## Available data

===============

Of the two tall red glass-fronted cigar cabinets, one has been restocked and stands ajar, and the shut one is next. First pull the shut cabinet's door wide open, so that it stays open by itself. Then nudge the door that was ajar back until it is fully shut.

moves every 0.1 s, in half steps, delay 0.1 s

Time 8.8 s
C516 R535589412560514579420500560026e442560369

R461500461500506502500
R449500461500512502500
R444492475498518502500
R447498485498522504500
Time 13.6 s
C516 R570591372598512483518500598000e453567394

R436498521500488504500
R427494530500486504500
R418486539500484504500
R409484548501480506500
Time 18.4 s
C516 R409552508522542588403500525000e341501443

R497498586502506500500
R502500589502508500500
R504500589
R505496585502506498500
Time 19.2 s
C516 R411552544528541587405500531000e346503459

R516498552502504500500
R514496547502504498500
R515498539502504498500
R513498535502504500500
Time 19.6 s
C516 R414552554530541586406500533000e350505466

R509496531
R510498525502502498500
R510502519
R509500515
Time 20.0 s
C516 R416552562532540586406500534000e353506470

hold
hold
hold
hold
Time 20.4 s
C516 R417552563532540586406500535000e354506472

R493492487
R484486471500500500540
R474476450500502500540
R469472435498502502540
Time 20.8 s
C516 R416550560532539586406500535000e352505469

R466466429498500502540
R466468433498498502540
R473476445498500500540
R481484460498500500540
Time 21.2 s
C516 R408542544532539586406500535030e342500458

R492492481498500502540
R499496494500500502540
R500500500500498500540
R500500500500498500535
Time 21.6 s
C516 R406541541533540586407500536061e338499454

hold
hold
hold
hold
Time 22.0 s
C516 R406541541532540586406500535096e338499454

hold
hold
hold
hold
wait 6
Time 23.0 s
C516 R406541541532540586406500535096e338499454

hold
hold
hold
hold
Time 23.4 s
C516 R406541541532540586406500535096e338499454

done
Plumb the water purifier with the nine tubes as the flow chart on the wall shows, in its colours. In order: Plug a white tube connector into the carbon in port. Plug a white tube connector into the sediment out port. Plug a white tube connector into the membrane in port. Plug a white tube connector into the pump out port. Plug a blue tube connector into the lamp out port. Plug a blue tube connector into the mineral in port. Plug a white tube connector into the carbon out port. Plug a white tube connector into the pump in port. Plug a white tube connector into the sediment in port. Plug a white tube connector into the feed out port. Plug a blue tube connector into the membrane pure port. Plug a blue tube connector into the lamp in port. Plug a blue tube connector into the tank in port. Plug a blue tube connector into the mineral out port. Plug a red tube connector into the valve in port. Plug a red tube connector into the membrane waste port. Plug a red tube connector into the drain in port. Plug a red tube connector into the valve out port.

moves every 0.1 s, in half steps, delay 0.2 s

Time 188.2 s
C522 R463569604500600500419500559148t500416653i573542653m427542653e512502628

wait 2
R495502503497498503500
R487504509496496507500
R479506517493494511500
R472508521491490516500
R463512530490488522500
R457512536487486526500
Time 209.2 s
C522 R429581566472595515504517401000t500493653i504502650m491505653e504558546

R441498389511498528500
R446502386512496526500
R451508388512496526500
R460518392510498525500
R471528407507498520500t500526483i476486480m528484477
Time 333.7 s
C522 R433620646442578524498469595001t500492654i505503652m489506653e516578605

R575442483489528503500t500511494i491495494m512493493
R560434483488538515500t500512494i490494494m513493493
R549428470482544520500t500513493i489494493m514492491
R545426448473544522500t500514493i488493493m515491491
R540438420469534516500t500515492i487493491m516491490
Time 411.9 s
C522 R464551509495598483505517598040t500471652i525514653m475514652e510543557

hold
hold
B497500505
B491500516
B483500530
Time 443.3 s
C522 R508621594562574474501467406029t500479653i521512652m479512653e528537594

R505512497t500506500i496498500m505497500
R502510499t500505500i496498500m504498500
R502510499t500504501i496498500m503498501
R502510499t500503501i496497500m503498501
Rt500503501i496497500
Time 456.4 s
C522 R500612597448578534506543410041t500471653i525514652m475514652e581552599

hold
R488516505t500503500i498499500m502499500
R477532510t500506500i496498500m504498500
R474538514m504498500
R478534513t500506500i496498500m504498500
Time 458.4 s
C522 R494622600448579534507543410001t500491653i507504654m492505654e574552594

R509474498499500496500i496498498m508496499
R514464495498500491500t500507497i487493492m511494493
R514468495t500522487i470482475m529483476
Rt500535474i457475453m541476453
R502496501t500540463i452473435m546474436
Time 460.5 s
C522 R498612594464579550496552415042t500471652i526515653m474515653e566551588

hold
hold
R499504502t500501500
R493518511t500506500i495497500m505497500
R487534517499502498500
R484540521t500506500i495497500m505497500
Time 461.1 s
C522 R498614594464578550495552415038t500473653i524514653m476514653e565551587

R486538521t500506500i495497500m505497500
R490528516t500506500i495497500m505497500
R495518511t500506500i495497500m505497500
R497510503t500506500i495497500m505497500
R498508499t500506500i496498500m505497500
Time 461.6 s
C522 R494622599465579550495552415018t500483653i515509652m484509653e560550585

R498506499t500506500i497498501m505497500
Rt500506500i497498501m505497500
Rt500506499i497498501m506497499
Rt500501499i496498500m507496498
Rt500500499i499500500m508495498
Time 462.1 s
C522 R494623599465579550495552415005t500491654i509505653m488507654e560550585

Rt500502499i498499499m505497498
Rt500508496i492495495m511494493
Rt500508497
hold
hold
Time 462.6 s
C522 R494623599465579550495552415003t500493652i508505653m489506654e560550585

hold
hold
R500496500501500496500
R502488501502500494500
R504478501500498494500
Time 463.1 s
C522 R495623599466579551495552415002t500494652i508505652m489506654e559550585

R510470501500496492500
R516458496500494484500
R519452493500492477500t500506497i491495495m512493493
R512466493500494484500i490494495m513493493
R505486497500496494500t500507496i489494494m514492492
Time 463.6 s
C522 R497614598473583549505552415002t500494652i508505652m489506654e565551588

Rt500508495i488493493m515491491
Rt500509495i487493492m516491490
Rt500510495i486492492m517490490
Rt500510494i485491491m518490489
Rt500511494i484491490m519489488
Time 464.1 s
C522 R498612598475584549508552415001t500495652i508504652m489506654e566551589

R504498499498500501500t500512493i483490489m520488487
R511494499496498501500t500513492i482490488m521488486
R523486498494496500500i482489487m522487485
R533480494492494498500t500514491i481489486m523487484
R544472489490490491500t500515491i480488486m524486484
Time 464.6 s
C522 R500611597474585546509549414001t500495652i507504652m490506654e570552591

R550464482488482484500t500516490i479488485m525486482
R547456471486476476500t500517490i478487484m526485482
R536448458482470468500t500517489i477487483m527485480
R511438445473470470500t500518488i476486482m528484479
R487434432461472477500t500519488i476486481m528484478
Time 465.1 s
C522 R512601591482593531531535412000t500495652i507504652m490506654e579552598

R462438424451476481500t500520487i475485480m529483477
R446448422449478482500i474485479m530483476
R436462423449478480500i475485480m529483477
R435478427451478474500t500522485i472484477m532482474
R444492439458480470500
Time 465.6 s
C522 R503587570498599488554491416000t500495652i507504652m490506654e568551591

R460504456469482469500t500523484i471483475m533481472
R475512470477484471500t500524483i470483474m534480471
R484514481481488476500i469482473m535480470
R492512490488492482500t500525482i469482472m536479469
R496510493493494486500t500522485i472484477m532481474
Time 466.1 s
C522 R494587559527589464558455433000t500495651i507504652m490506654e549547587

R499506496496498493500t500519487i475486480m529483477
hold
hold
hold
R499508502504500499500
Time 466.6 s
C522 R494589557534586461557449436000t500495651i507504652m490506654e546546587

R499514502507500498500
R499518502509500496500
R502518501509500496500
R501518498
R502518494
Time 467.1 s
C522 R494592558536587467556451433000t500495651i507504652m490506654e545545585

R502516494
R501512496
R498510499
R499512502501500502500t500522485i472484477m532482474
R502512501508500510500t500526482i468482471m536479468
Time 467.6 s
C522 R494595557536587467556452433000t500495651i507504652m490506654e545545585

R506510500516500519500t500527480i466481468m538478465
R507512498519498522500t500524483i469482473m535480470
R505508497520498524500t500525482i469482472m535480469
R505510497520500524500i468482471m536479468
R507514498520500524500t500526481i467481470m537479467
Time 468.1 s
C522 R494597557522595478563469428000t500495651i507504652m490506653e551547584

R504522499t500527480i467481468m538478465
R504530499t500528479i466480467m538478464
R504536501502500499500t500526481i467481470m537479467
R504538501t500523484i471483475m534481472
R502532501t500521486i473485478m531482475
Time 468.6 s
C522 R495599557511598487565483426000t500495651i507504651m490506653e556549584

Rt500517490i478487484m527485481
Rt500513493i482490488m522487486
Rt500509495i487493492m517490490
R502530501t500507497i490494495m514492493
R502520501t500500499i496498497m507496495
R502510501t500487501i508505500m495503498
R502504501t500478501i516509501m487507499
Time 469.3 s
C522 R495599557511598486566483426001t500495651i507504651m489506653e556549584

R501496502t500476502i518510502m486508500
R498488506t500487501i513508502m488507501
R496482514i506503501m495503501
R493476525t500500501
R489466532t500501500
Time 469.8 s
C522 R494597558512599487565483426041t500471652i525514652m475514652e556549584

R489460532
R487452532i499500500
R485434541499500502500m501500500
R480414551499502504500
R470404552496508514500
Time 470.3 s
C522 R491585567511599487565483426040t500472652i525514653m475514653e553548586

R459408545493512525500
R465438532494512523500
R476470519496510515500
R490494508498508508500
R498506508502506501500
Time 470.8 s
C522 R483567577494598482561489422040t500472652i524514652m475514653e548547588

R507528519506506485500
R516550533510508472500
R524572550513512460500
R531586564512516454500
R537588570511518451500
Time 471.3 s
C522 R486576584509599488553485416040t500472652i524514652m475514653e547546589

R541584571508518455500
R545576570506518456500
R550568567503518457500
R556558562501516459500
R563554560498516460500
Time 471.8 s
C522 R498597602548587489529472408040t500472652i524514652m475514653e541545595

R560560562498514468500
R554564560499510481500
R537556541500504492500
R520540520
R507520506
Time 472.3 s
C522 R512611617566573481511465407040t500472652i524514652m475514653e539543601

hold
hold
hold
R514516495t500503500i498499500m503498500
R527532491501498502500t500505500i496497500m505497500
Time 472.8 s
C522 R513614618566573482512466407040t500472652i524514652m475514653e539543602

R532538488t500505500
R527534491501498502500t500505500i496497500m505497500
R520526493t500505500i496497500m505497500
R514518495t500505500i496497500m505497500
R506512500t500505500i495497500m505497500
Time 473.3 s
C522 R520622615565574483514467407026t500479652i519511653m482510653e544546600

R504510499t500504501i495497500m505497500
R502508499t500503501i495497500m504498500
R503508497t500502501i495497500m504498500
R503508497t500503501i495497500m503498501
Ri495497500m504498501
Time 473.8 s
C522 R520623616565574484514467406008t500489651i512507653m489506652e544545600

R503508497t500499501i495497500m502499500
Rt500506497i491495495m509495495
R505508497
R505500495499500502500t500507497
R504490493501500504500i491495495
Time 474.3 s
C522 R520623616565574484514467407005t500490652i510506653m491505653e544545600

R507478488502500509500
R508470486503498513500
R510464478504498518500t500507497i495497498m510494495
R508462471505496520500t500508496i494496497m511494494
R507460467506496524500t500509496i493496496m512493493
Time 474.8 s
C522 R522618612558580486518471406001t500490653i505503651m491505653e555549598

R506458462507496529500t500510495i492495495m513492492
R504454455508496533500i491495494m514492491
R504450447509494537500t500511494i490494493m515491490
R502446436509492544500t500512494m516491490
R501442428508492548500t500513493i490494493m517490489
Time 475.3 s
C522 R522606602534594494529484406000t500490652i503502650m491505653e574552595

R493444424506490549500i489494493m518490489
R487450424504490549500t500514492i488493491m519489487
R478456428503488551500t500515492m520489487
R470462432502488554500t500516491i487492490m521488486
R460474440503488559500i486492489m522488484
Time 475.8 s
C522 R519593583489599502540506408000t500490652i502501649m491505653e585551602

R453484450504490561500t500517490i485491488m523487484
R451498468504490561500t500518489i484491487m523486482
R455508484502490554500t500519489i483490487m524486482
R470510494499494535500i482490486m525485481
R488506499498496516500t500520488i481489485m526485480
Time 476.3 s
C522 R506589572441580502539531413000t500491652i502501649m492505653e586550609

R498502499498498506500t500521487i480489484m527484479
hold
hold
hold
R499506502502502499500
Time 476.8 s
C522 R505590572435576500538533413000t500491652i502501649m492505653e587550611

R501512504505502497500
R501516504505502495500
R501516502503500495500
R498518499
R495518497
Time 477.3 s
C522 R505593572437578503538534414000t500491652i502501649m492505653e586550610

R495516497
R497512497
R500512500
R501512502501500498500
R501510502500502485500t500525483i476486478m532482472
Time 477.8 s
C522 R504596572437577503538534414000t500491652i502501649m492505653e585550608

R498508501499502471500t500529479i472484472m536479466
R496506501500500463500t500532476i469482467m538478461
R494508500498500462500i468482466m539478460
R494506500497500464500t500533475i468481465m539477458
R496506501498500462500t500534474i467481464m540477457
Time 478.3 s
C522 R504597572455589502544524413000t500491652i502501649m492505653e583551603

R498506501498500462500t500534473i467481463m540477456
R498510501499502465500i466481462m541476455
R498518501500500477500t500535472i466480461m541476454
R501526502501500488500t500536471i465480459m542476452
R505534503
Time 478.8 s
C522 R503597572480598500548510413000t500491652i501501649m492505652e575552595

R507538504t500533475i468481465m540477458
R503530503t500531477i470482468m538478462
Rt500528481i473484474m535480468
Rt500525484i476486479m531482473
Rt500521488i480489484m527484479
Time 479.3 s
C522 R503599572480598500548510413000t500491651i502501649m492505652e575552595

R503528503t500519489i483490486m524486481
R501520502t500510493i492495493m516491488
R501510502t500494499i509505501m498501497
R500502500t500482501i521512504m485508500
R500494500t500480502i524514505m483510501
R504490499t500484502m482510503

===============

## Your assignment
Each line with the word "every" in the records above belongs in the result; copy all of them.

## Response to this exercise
moves every 0.1 s, in half steps, delay 0.1 s
moves every 0.1 s, in half steps, delay 0.2 s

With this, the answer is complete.